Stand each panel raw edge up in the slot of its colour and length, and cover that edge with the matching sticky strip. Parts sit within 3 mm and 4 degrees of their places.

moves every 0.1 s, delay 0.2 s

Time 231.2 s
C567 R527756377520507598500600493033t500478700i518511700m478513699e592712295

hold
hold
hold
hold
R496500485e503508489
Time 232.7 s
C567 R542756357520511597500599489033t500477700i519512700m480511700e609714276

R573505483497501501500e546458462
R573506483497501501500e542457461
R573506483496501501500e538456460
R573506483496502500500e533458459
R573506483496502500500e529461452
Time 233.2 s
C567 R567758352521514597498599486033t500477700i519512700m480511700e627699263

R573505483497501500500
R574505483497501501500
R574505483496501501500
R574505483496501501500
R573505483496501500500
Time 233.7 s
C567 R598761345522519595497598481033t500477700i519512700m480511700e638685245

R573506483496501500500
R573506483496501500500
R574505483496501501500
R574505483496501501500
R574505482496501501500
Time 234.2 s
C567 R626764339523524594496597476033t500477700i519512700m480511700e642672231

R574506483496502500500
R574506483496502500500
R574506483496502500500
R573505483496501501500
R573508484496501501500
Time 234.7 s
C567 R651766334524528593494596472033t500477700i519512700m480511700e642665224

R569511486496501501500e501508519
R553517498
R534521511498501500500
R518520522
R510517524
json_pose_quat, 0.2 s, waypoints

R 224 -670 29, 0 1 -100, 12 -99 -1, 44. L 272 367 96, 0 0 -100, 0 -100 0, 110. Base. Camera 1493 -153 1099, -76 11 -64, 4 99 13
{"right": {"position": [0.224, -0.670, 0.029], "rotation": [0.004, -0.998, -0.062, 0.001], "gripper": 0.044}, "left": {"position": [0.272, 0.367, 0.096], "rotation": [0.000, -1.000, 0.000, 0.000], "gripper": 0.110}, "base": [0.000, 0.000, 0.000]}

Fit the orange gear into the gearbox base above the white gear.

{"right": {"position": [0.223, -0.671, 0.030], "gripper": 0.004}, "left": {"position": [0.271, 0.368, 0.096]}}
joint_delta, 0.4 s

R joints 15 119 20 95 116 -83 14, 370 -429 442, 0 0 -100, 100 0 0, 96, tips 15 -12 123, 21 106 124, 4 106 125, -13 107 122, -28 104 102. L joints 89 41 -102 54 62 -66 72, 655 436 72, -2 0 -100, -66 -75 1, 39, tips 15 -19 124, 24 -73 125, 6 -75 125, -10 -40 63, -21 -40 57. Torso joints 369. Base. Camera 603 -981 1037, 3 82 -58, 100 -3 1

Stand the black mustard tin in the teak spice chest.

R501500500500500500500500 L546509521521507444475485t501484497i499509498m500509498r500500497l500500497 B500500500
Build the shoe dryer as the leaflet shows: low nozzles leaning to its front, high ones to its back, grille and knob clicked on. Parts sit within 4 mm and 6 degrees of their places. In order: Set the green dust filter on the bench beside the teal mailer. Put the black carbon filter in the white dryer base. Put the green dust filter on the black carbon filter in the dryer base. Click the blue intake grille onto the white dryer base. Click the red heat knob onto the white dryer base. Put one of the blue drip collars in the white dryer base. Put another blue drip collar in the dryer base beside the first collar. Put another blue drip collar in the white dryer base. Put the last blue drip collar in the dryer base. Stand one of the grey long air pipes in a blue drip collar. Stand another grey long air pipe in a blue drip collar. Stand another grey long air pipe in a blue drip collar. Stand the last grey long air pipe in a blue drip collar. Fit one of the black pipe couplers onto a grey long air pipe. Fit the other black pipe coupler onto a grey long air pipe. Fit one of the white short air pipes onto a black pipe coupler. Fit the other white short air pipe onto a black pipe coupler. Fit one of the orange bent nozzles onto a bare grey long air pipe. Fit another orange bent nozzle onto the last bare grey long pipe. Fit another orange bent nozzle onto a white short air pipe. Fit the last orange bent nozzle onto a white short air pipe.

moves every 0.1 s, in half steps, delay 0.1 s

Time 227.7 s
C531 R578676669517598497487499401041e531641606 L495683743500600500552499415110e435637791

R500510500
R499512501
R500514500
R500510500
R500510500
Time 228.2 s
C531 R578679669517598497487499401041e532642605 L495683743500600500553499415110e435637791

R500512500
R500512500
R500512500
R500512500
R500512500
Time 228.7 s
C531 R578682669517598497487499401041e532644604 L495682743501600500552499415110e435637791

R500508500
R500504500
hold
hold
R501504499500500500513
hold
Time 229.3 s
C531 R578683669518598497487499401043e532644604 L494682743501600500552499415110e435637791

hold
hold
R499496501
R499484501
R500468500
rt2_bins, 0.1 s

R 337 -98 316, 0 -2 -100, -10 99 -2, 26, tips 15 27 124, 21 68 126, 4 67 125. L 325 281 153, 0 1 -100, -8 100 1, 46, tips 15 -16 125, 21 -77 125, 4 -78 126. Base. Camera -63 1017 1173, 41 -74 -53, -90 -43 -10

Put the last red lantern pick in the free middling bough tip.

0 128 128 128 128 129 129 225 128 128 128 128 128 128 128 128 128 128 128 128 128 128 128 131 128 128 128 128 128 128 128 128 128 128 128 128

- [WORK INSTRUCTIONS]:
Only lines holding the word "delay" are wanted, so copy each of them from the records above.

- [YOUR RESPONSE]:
moves every 0.1 s, delay 0.2 s
moves every 0.1 s, in half steps, delay 0.1 s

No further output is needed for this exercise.